Medical practices require patients to make appointments in order to see patients at an efficient rate. However, many patients do not show up to their appointments. This results in lost time, and requires people to wait longer than necessary to receive treatments. We set out to create a data driven solution to this problem by creating machine learning models to predict how likely a customer is to be a “no show” to their appointment. This information will allow medical practices to act accordingly in anticipation of a likely “no show” patient to mitigate lost time and costs.
What it does
We built and trained a machine learning model that predicts whether or not a patient will be a “no show” based on factors such as distance from the medical practice, weather (including precipitation, snow, and wind), age, etc. We also built a profile of someone that is likely to be late.
How we built it
We used mysql to store the data and Python/pandas to load and analyze it.

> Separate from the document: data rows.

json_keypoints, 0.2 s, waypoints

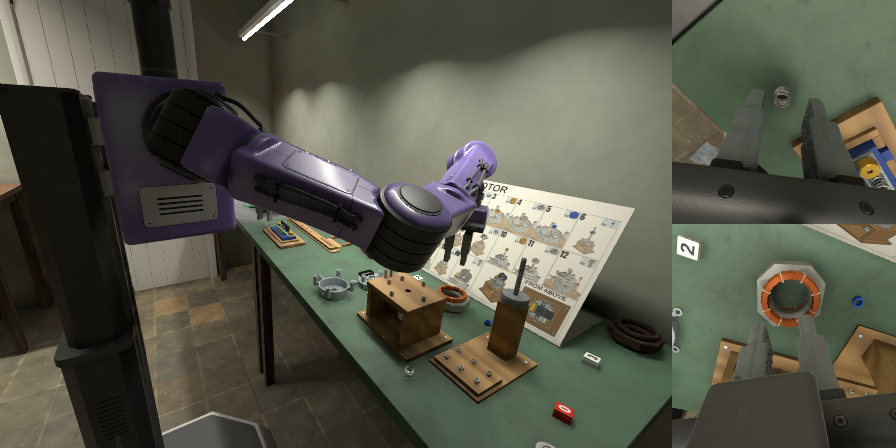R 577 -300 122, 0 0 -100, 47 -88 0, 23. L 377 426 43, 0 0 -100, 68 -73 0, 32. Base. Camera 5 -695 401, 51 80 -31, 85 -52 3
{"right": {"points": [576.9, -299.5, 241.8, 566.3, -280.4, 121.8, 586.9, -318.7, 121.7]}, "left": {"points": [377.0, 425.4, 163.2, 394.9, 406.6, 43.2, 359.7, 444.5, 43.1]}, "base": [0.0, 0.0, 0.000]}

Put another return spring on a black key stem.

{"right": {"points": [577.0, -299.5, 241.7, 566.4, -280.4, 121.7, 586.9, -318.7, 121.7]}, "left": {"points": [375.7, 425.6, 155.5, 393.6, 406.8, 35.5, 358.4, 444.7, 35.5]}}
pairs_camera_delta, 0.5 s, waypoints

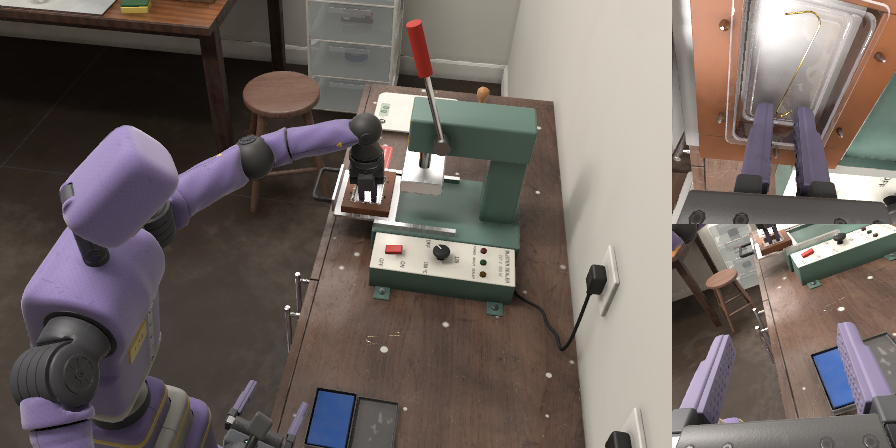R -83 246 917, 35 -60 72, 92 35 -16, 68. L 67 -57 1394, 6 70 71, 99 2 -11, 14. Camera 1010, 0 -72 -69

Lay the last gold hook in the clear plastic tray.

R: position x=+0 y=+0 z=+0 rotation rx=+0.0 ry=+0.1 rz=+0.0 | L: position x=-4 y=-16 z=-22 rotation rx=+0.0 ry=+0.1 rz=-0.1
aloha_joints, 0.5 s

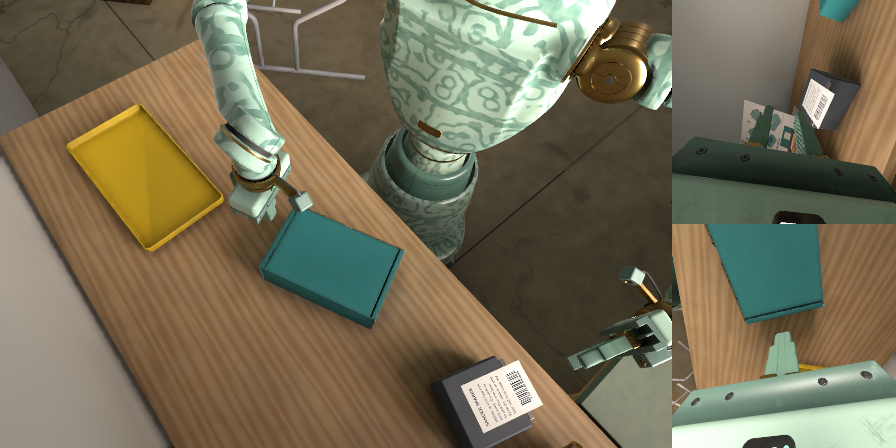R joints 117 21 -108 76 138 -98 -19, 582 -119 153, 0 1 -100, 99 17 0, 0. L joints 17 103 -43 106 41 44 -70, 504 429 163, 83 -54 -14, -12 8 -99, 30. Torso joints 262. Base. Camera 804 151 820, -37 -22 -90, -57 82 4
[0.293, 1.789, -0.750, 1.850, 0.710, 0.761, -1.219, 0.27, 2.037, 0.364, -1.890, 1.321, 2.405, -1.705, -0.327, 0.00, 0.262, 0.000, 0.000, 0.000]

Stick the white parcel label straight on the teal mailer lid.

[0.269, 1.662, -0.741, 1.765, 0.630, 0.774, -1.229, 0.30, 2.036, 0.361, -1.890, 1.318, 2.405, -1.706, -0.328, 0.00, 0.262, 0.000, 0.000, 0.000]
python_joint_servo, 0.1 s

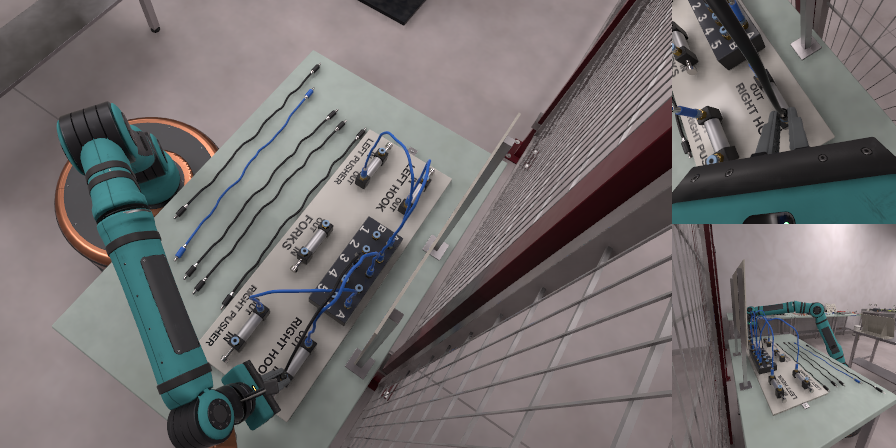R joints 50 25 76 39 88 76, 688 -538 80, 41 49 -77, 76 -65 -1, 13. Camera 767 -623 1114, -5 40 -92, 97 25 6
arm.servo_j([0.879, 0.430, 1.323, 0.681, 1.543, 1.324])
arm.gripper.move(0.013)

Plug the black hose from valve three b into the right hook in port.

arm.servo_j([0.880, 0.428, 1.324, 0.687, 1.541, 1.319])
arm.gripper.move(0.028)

First, we cleaned the data, removing several extraneous rows and columns and mapping categorical values to numerical values. After examining the data for patterns through graphing and observation, we enacted various types of supervised classification modeling systems within scikit-learn such as Decision Trees, Random Forest, Logistic Regression, Perceptrons, Linear SVC, and KNN. We trained on and tested on various amounts and proportions of data, finally determining what the best models were and generally what type of patient tends not to show up.
Challenges we ran into
Early challenges included certain datapoints with impossible values for an attribute, such as the number of days between creating an appointment and attending the appointment reaching the tens of thousands. The most daunting challenge, however, was that the data was unfortunately very skewed in that ~90 percent of people showed up with only ~10 percent being “no shows.” This resulted in an unfortunate behavior in most of the classification predictors: many would always state “No” for IsNoShow for a high success rate, but of little interest from a learning or data science perspective.
Accomplishments that we're proud of
Successfully running machine learning algorithms and constructing a model.
What we learned
Data cleaning and processing techniques, experience with mysql, pandas and scikit-learn.
What's next for SAL Patient Prediction Model
We want to try using neural networks next. Perhaps we could also predict based on “arrived” vs. “not arrived” for a more even split.